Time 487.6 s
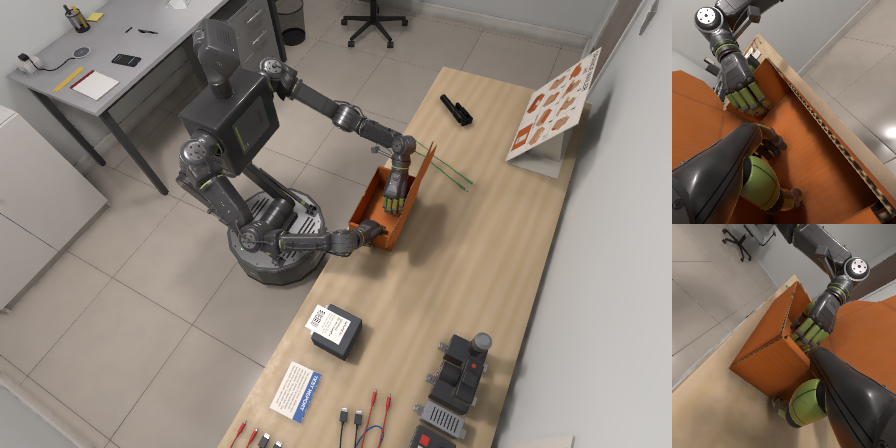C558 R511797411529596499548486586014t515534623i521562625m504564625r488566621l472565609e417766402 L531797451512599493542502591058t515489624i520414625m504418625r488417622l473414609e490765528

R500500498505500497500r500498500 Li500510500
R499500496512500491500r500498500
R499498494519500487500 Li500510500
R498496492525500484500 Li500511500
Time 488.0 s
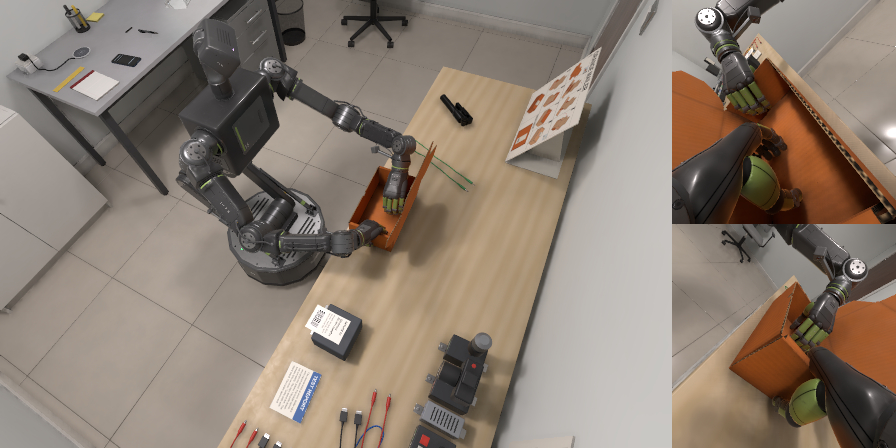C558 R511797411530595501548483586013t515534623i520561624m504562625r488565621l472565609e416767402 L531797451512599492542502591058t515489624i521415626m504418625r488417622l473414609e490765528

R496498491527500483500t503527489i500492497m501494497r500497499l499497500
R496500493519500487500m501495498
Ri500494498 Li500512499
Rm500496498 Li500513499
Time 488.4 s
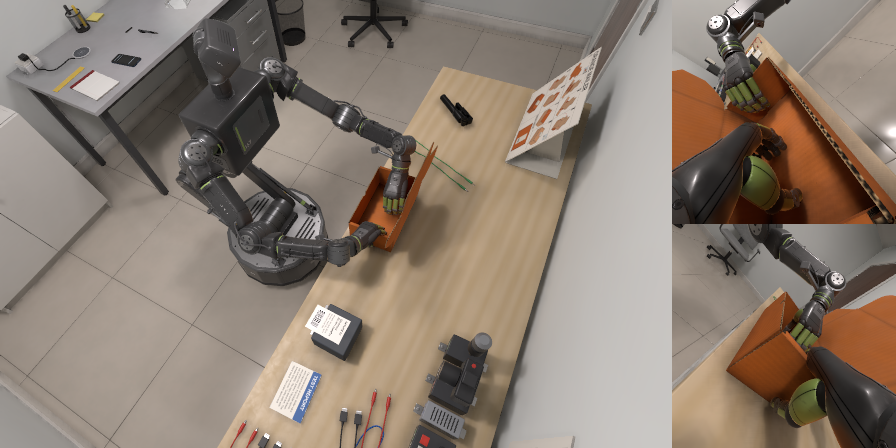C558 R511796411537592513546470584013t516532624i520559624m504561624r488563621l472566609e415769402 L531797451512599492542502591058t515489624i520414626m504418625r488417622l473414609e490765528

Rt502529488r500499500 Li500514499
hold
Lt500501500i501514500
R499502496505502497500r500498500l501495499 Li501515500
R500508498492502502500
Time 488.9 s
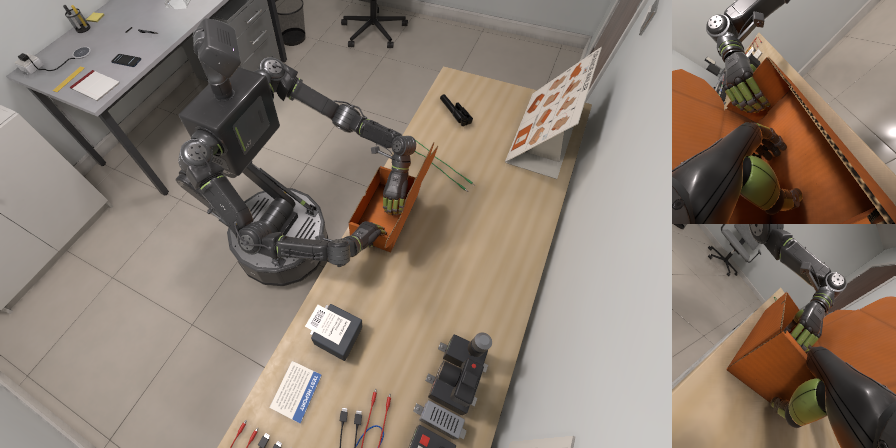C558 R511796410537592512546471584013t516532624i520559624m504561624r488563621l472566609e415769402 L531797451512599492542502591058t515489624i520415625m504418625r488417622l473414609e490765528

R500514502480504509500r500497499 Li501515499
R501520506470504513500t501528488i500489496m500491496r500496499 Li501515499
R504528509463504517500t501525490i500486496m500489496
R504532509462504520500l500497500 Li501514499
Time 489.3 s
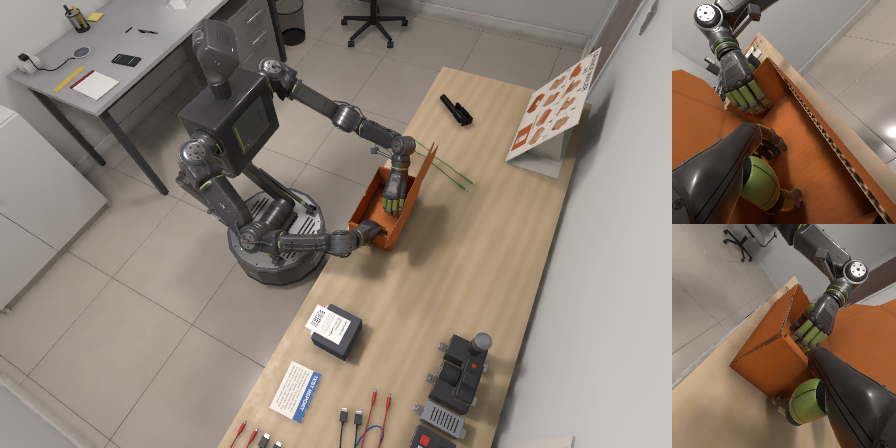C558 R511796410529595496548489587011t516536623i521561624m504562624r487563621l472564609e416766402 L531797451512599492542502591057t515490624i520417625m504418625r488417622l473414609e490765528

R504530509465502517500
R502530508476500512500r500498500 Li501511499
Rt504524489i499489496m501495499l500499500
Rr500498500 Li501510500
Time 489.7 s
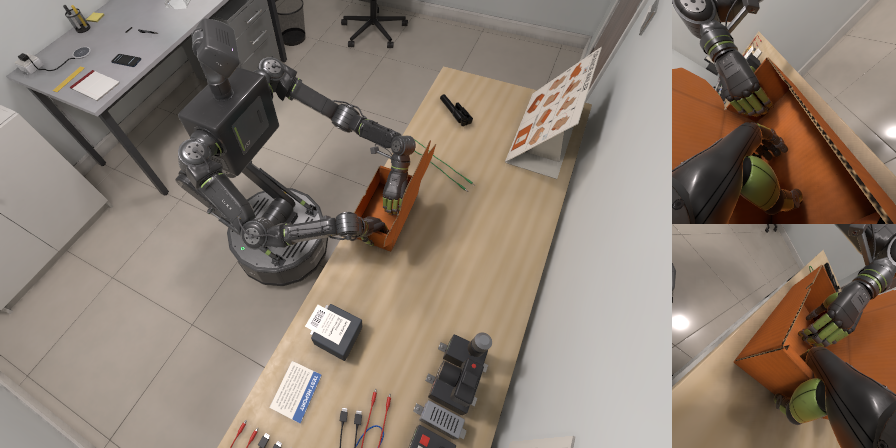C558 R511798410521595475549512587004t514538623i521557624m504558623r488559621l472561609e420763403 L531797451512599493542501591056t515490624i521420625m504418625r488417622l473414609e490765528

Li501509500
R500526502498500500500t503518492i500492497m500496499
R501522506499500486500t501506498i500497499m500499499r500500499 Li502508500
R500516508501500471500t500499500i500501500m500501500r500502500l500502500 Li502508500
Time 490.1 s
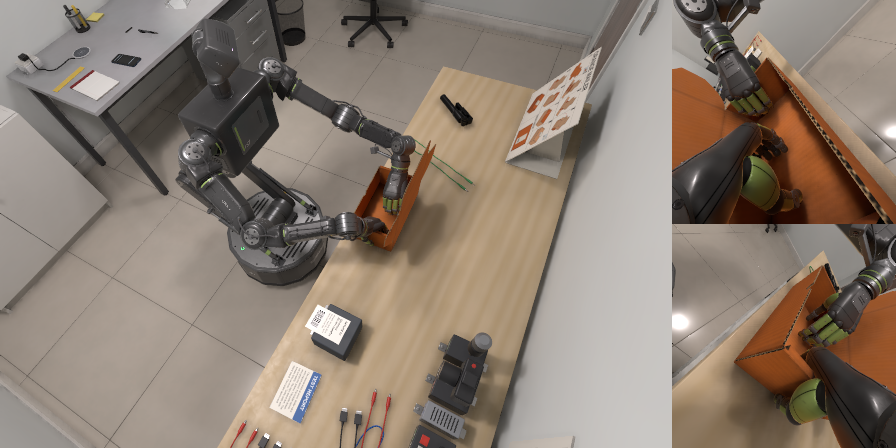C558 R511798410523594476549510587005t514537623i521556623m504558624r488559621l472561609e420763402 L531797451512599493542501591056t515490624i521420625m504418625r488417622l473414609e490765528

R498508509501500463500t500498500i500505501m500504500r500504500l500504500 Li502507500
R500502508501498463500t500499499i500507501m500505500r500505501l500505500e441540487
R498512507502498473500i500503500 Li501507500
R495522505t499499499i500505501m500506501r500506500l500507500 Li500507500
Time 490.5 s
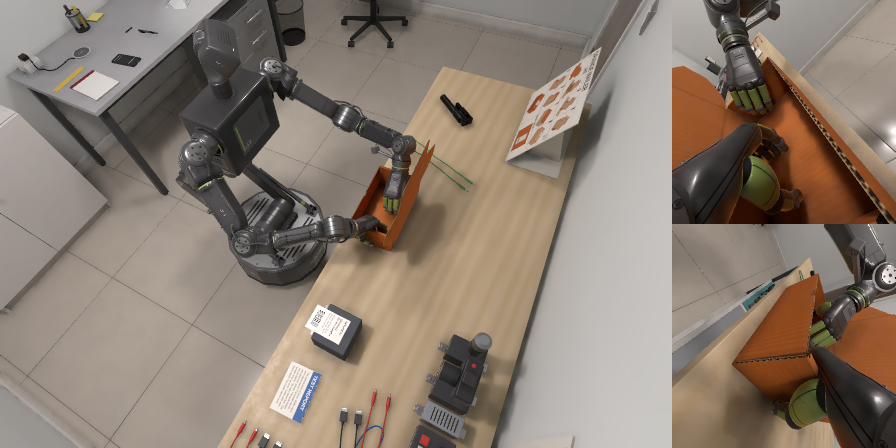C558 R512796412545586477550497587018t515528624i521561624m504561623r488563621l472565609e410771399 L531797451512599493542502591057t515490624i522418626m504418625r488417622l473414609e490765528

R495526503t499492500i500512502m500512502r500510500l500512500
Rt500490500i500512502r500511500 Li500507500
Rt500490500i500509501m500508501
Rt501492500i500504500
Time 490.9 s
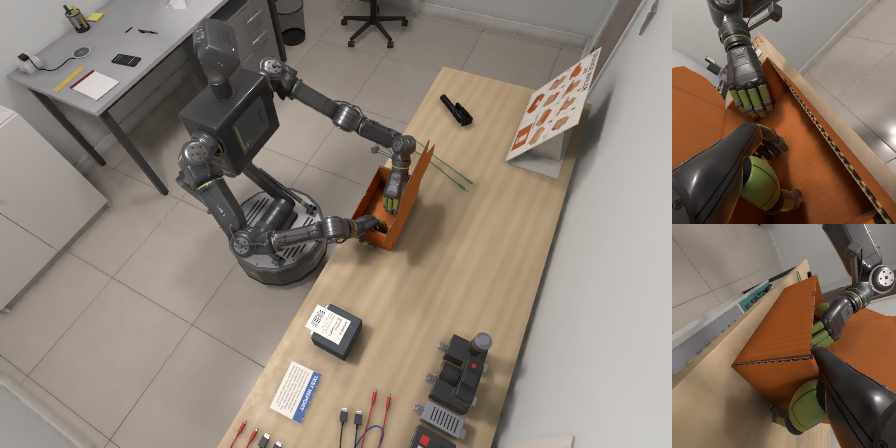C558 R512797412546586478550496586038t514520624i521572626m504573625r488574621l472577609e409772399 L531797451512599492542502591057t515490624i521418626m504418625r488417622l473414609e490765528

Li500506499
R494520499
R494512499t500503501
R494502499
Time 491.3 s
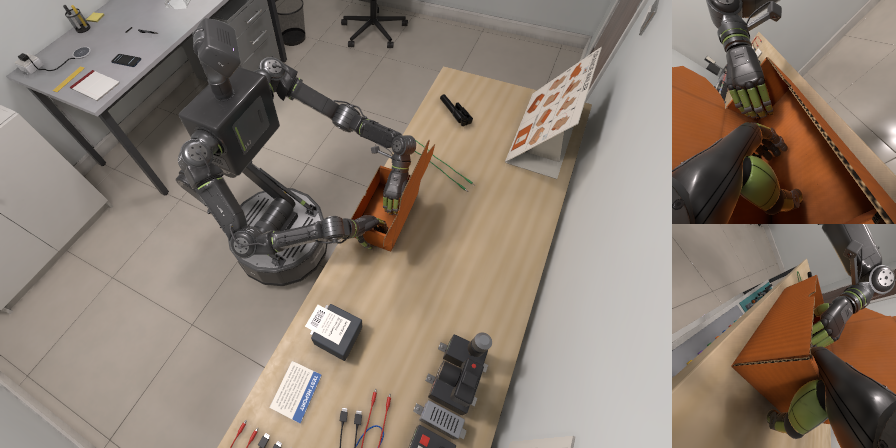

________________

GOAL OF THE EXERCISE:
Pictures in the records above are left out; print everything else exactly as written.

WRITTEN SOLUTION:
Time 487.6 s
C558 R511797411529596499548486586014t515534623i521562625m504564625r488566621l472565609e417766402 L531797451512599493542502591058t515489624i520414625m504418625r488417622l473414609e490765528

R500500498505500497500r500498500 Li500510500
R499500496512500491500r500498500
R499498494519500487500 Li500510500
R498496492525500484500 Li500511500
Time 488.0 s
C558 R511797411530595501548483586013t515534623i520561624m504562625r488565621l472565609e416767402 L531797451512599492542502591058t515489624i521415626m504418625r488417622l473414609e490765528

R496498491527500483500t503527489i500492497m501494497r500497499l499497500
R496500493519500487500m501495498
Ri500494498 Li500512499
Rm500496498 Li500513499
Time 488.4 s
C558 R511796411537592513546470584013t516532624i520559624m504561624r488563621l472566609e415769402 L531797451512599492542502591058t515489624i520414626m504418625r488417622l473414609e490765528

Rt502529488r500499500 Li500514499
hold
Lt500501500i501514500
R499502496505502497500r500498500l501495499 Li501515500
R500508498492502502500
Time 488.9 s
C558 R511796410537592512546471584013t516532624i520559624m504561624r488563621l472566609e415769402 L531797451512599492542502591058t515489624i520415625m504418625r488417622l473414609e490765528

R500514502480504509500r500497499 Li501515499
R501520506470504513500t501528488i500489496m500491496r500496499 Li501515499
R504528509463504517500t501525490i500486496m500489496
R504532509462504520500l500497500 Li501514499
Time 489.3 s
C558 R511796410529595496548489587011t516536623i521561624m504562624r487563621l472564609e416766402 L531797451512599492542502591057t515490624i520417625m504418625r488417622l473414609e490765528

R504530509465502517500
R502530508476500512500r500498500 Li501511499
Rt504524489i499489496m501495499l500499500
Rr500498500 Li501510500
Time 489.7 s
C558 R511798410521595475549512587004t514538623i521557624m504558623r488559621l472561609e420763403 L531797451512599493542501591056t515490624i521420625m504418625r488417622l473414609e490765528

Li501509500
R500526502498500500500t503518492i500492497m500496499
R501522506499500486500t501506498i500497499m500499499r500500499 Li502508500
R500516508501500471500t500499500i500501500m500501500r500502500l500502500 Li502508500
Time 490.1 s
C558 R511798410523594476549510587005t514537623i521556623m504558624r488559621l472561609e420763402 L531797451512599493542501591056t515490624i521420625m504418625r488417622l473414609e490765528

R498508509501500463500t500498500i500505501m500504500r500504500l500504500 Li502507500
R500502508501498463500t500499499i500507501m500505500r500505501l500505500e441540487
R498512507502498473500i500503500 Li501507500
R495522505t499499499i500505501m500506501r500506500l500507500 Li500507500
Time 490.5 s
C558 R512796412545586477550497587018t515528624i521561624m504561623r488563621l472565609e410771399 L531797451512599493542502591057t515490624i522418626m504418625r488417622l473414609e490765528

R495526503t499492500i500512502m500512502r500510500l500512500
Rt500490500i500512502r500511500 Li500507500
Rt500490500i500509501m500508501
Rt501492500i500504500
Time 490.9 s
C558 R512797412546586478550496586038t514520624i521572626m504573625r488574621l472577609e409772399 L531797451512599492542502591057t515490624i521418626m504418625r488417622l473414609e490765528

Li500506499
R494520499
R494512499t500503501
R494502499
Time 491.3 s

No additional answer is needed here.